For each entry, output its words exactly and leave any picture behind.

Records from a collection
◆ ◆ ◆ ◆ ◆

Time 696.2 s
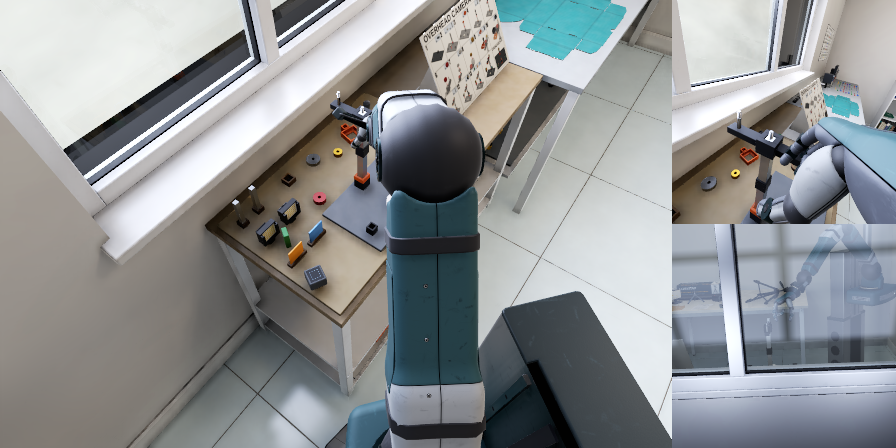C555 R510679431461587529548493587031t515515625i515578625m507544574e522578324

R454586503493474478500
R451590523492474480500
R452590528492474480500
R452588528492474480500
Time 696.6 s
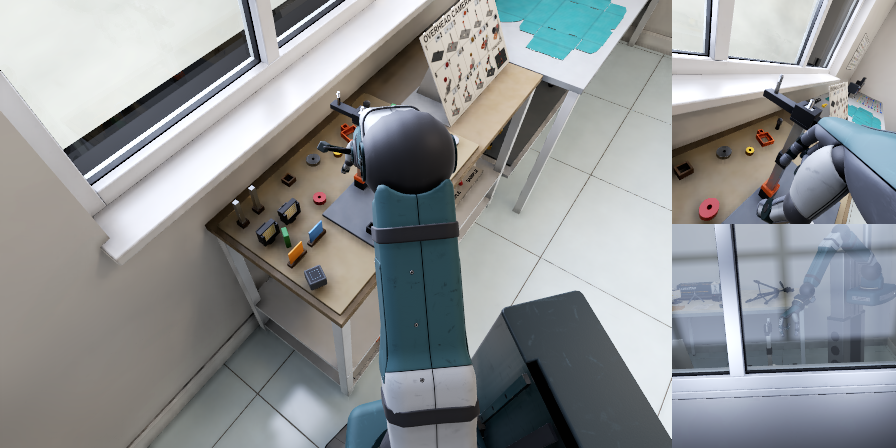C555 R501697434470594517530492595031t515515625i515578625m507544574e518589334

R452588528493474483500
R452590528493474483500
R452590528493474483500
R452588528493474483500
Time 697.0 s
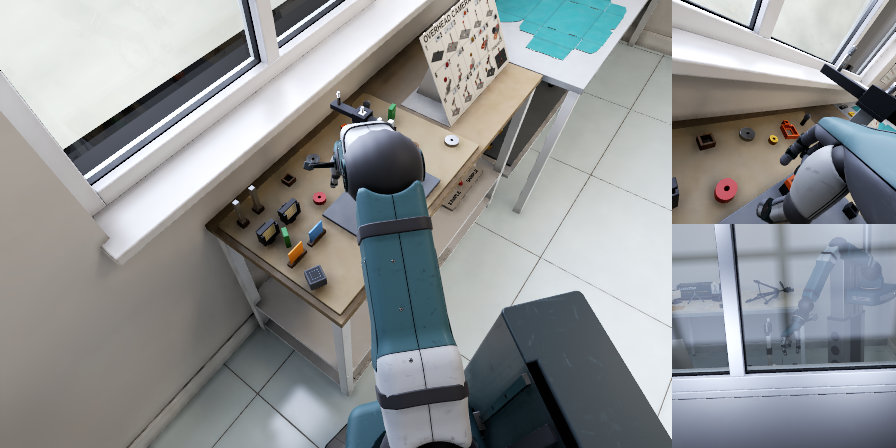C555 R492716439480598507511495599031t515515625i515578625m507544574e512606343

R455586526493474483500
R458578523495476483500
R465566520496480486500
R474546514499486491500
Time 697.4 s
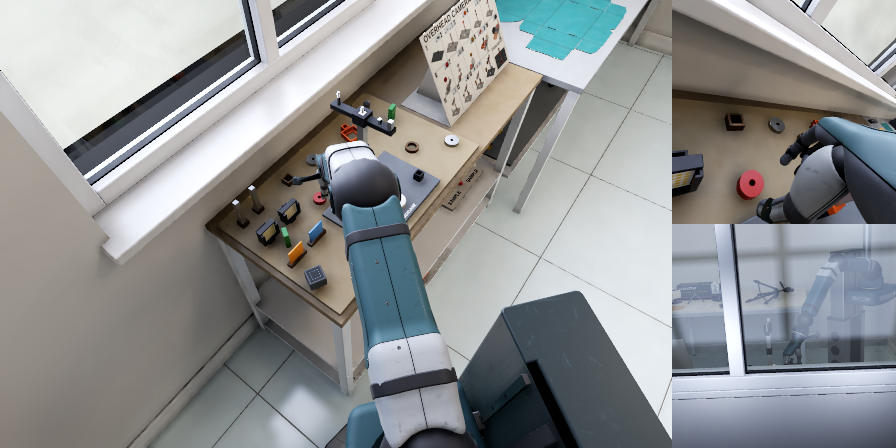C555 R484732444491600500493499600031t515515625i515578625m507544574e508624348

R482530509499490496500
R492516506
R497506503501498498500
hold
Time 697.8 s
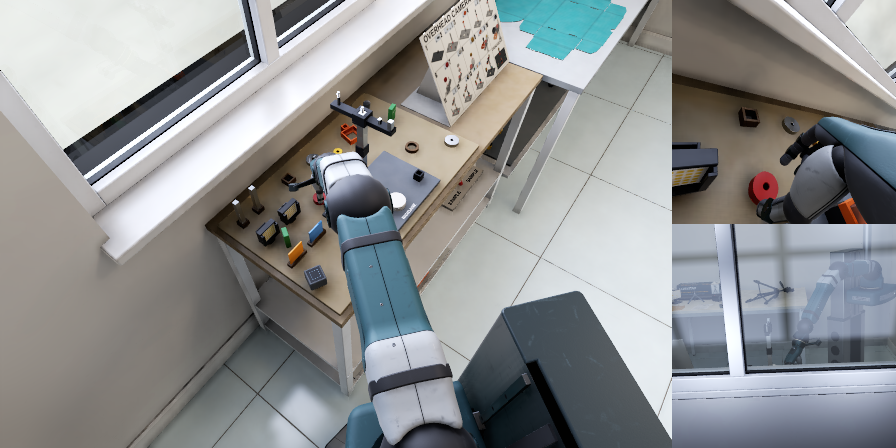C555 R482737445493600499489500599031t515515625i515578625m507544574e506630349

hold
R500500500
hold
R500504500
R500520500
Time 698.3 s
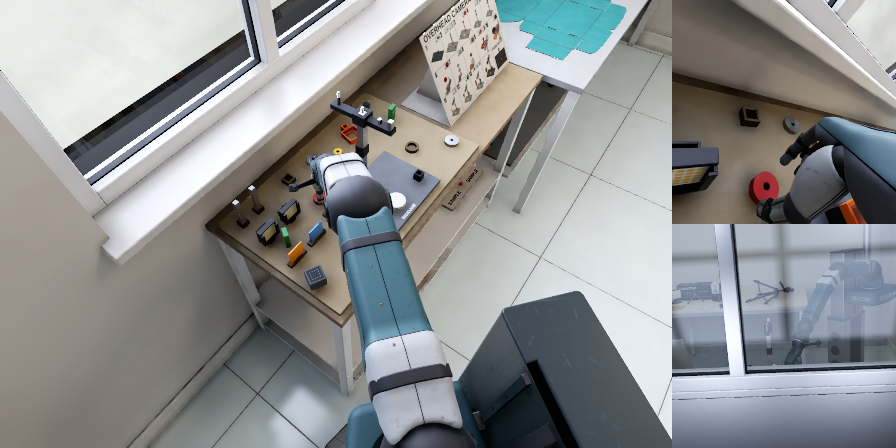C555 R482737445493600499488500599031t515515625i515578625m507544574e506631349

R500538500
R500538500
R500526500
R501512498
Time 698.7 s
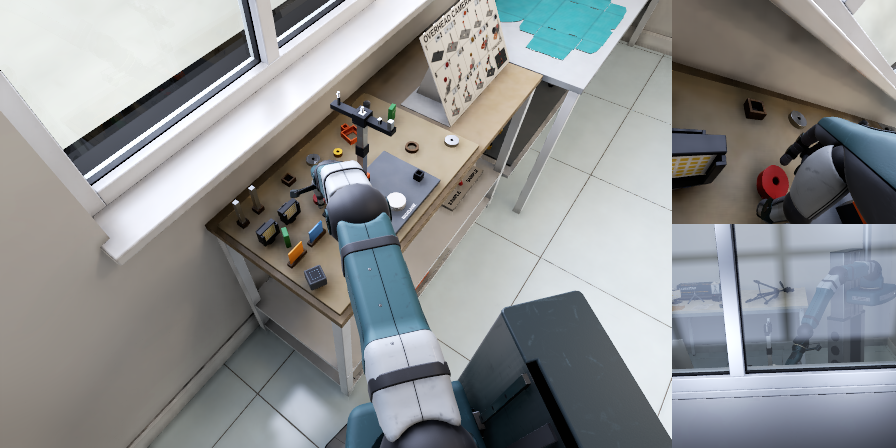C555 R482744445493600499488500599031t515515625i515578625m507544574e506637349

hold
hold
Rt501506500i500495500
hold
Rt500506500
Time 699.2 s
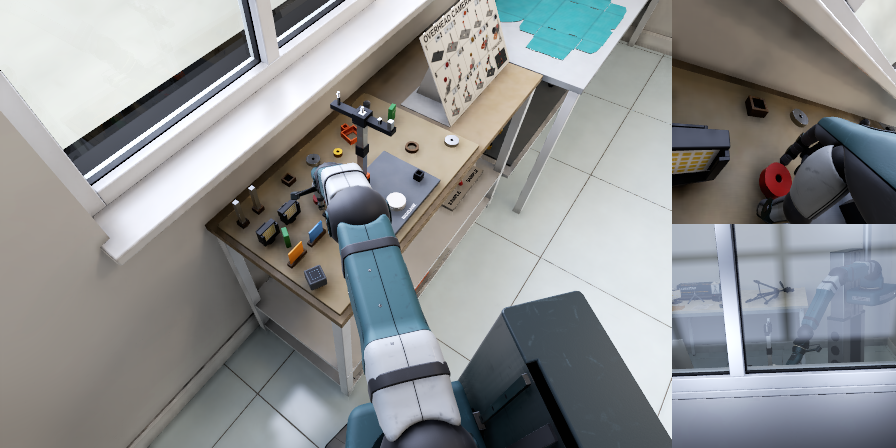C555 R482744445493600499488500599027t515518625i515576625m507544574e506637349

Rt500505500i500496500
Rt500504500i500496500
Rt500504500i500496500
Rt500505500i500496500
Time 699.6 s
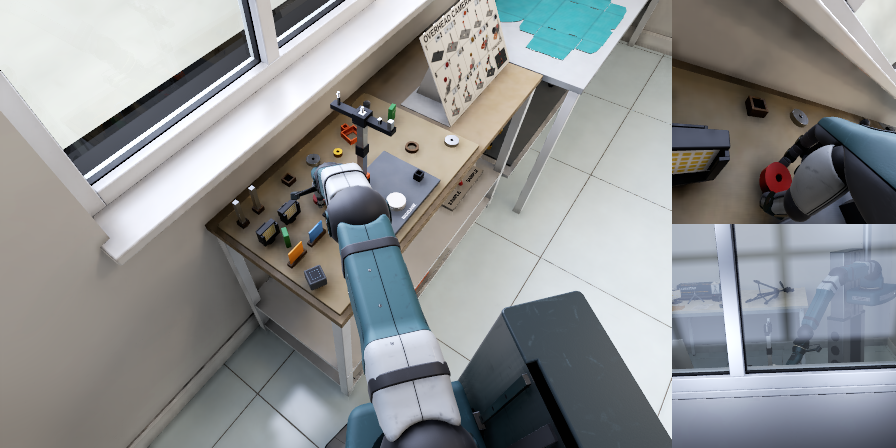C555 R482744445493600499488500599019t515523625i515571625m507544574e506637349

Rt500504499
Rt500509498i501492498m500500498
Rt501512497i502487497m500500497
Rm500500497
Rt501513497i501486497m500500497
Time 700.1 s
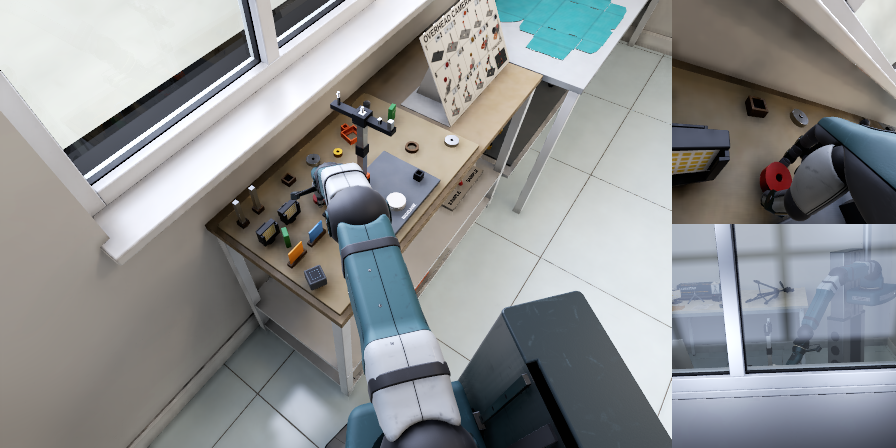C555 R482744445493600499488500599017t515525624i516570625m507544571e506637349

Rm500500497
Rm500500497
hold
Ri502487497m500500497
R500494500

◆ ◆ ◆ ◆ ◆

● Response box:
Time 696.2 s
C555 R510679431461587529548493587031t515515625i515578625m507544574e522578324

R454586503493474478500
R451590523492474480500
R452590528492474480500
R452588528492474480500
Time 696.6 s
C555 R501697434470594517530492595031t515515625i515578625m507544574e518589334

R452588528493474483500
R452590528493474483500
R452590528493474483500
R452588528493474483500
Time 697.0 s
C555 R492716439480598507511495599031t515515625i515578625m507544574e512606343

R455586526493474483500
R458578523495476483500
R465566520496480486500
R474546514499486491500
Time 697.4 s
C555 R484732444491600500493499600031t515515625i515578625m507544574e508624348

R482530509499490496500
R492516506
R497506503501498498500
hold
Time 697.8 s
C555 R482737445493600499489500599031t515515625i515578625m507544574e506630349

hold
R500500500
hold
R500504500
R500520500
Time 698.3 s
C555 R482737445493600499488500599031t515515625i515578625m507544574e506631349

R500538500
R500538500
R500526500
R501512498
Time 698.7 s
C555 R482744445493600499488500599031t515515625i515578625m507544574e506637349

hold
hold
Rt501506500i500495500
hold
Rt500506500
Time 699.2 s
C555 R482744445493600499488500599027t515518625i515576625m507544574e506637349

Rt500505500i500496500
Rt500504500i500496500
Rt500504500i500496500
Rt500505500i500496500
Time 699.6 s
C555 R482744445493600499488500599019t515523625i515571625m507544574e506637349

Rt500504499
Rt500509498i501492498m500500498
Rt501512497i502487497m500500497
Rm500500497
Rt501513497i501486497m500500497
Time 700.1 s
C555 R482744445493600499488500599017t515525624i516570625m507544571e506637349

Rm500500497
Rm500500497
hold
Ri502487497m500500497
R500494500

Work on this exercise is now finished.